The study revealed that when normal oesophageal cells lose CDKN2A, it facilitates the development of Barrett’s oesophagus. However, this loss also provides a protective effect by safeguarding cells from losing another crucial gene, TP53, which encodes the tumour suppressor p53, often referred to as the “guardian of the genome.” The loss of p53 is a major driver of the progression from Barrett’s oesophagus to cancer. The researchers found that cells missing both CDKN2A and p53 became weaker and were outcompeted by surrounding cells, preventing cancer from taking hold. On the other hand, if cancer cells lose CDKN2A later in the disease’s progression, it leads to a more aggressive form of the disease and poorer outcomes for patients.

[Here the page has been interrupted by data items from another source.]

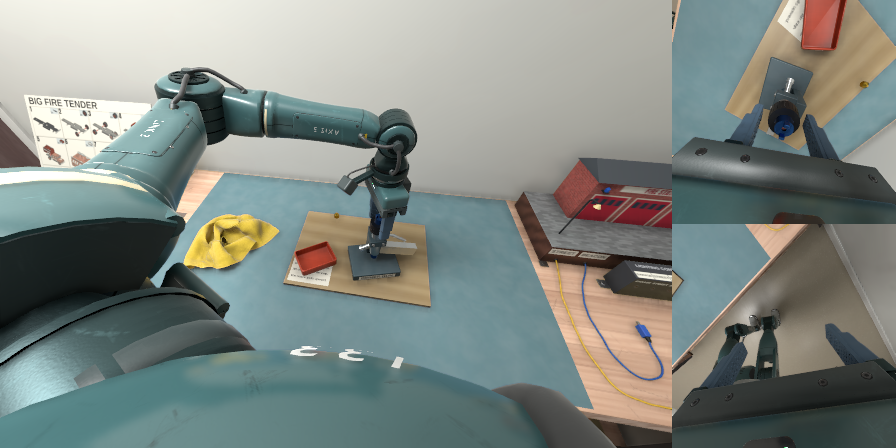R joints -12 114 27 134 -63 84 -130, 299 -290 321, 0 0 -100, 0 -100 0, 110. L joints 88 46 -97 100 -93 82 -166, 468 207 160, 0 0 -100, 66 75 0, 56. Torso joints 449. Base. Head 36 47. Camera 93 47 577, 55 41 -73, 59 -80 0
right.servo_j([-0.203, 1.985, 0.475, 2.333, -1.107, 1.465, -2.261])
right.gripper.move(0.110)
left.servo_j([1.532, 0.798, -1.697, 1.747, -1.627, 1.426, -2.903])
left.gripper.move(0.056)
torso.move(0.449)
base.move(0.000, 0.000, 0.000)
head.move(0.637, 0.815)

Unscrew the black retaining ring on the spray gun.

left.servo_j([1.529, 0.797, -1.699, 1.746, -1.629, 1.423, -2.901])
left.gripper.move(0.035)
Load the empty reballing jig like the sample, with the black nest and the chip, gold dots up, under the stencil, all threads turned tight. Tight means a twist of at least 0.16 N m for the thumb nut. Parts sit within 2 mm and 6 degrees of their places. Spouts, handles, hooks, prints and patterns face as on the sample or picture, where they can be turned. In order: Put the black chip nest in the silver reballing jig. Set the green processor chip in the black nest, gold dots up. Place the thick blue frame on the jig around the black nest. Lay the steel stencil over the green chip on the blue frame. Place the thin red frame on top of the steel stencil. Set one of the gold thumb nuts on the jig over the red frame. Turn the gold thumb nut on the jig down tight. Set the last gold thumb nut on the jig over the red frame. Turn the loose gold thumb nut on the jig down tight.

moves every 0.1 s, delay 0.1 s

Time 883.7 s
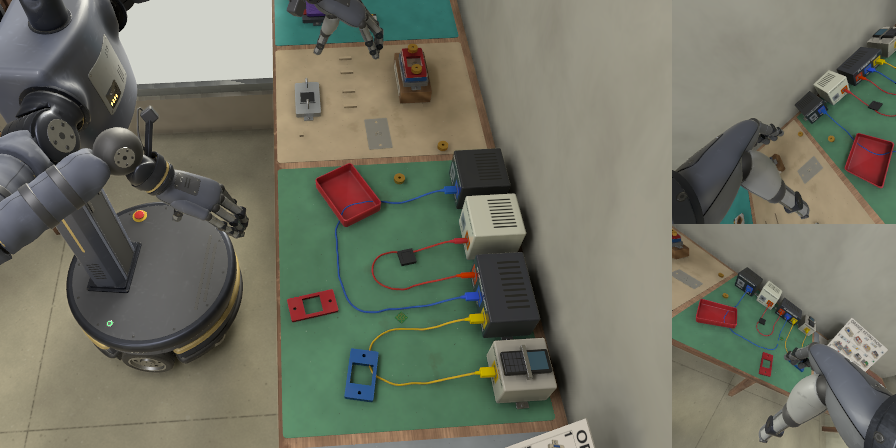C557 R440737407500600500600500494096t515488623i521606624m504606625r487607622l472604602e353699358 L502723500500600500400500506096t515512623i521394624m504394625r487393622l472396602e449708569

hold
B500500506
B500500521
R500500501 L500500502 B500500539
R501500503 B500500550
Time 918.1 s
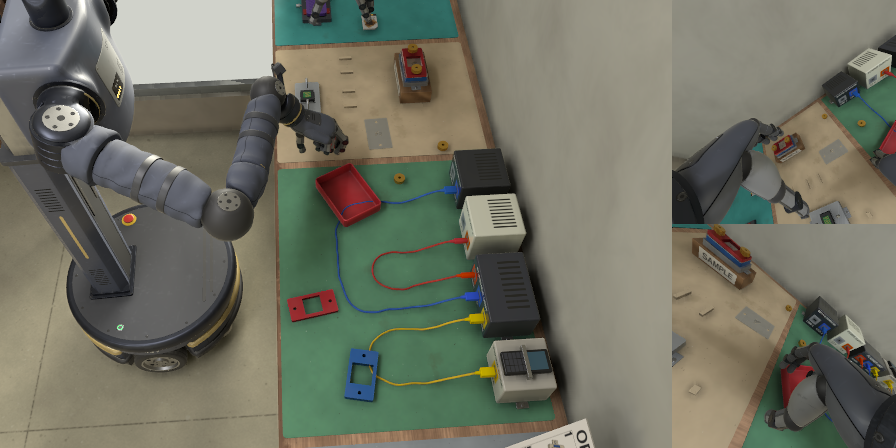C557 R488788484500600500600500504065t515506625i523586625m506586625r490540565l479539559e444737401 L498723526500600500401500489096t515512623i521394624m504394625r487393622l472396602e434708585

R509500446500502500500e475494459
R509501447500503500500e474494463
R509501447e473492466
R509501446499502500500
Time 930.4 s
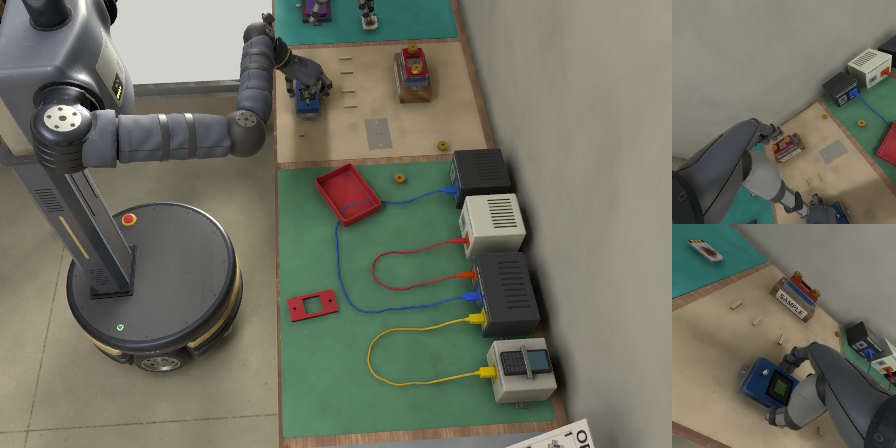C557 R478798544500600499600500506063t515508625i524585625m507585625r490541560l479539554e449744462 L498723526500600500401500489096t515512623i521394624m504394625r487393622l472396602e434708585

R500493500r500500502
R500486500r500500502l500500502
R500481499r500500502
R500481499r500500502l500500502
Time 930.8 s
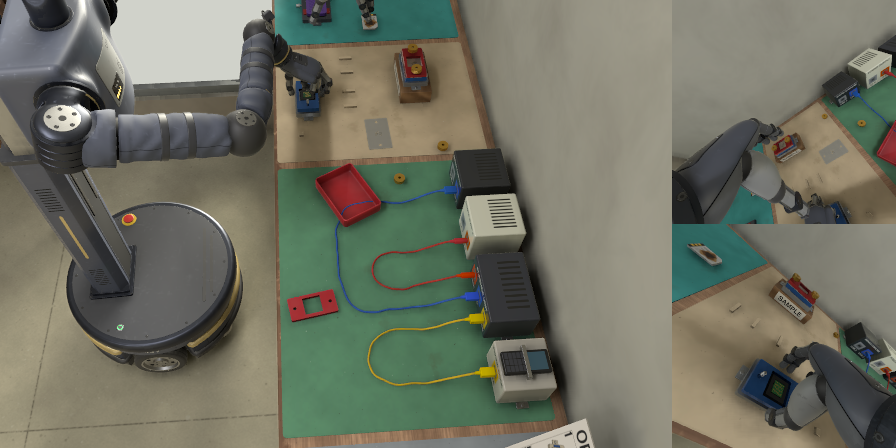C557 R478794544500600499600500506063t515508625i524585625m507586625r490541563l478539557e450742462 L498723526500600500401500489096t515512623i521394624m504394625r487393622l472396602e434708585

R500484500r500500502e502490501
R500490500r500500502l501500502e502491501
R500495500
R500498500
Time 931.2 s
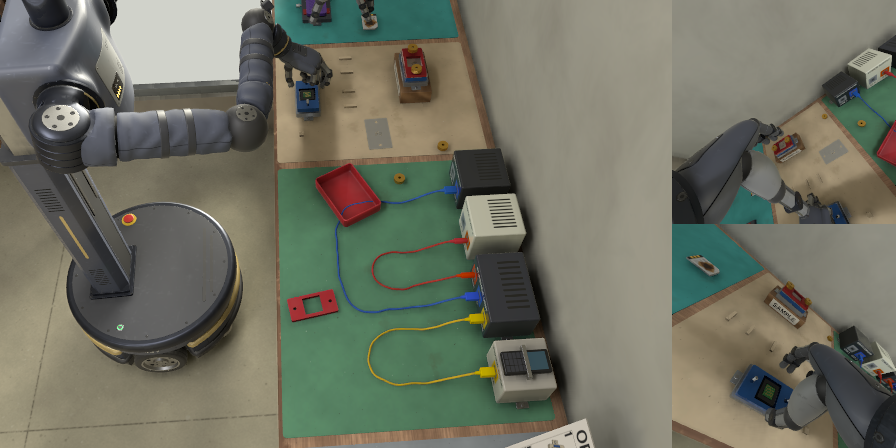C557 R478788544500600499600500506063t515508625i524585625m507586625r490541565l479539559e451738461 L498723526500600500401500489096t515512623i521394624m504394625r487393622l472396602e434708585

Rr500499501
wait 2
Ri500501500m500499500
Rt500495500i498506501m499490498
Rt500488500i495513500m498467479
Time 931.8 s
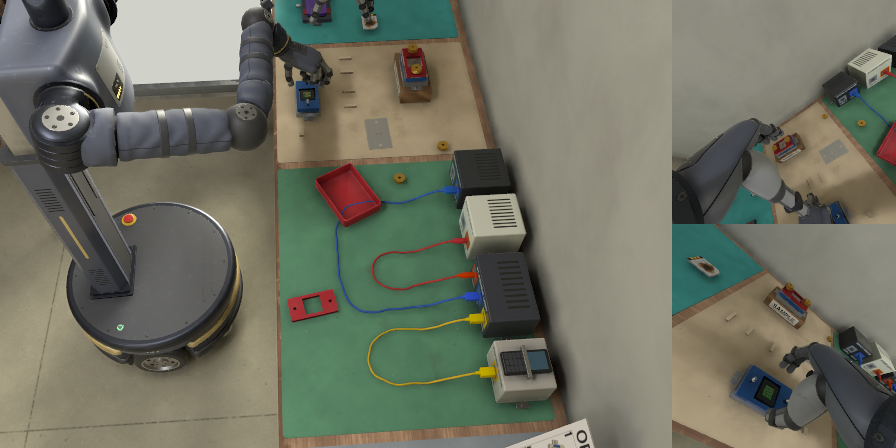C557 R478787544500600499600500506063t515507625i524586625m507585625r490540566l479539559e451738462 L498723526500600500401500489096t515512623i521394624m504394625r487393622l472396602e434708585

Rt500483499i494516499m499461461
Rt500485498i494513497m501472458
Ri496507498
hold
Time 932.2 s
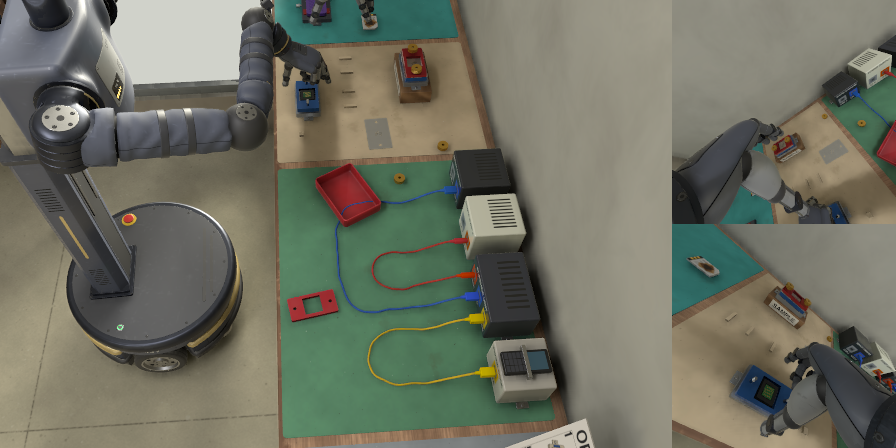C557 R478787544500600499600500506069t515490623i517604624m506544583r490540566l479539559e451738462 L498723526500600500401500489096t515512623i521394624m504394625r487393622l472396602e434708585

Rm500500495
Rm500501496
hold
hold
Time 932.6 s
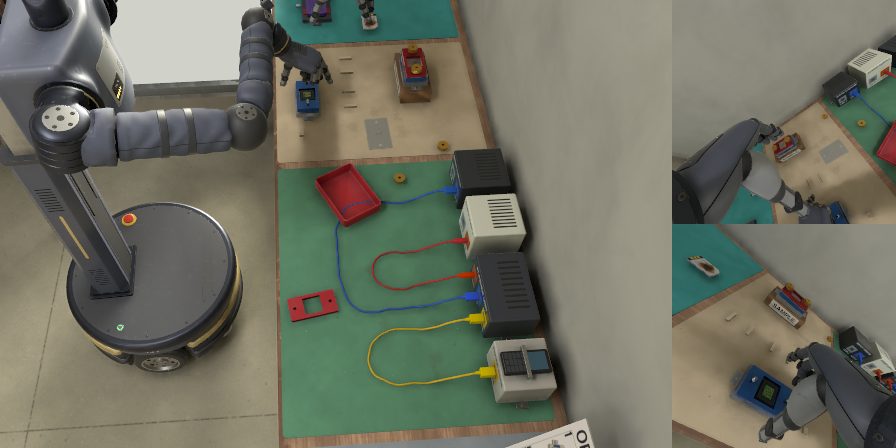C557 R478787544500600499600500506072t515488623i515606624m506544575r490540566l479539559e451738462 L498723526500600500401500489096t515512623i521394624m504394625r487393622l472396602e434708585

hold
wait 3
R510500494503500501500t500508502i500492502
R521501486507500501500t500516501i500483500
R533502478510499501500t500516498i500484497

The lead researcher, Francesca Ciccarelli, who is Professor of Cancer Genomics at the Queen Mary University of London, Barts Cancer Institute and Principal Group Leader at the Francis Crick Institute, where these experimental studies took place says “We often assume that mutations in cancer genes are bad news, but that’s not the whole story,” said the lead researcher. “The context is crucial. These results support a paradigm shift in how we think about the effect of mutations in cancer.”
“It can be tempting to look at cancer mutations as good or bad, black or white. But like the Roman god, Janus, they can have multiple faces – a dual nature,” she elaborated. “We’re increasingly learning that we all accumulate mutations as an inevitable part of ageing. Our findings challenge the simplistic perception that these mutations are ticking time bombs and show that, in some cases, they can even be protective.”
Researchers of the study pointed out that these findings could reshape how we evaluate cancer risk. The research suggests that in individuals with Barrett’s oesophagus, an early CDKN2A mutation without accompanying p53 mutations may indicate a lower likelihood of progression to cancer. However, at more advanced stages of the disease, CDKN2A mutations might signify a worse prognosis. Further studies are essential to determine how this knowledge can be translated into clinical benefits for patients.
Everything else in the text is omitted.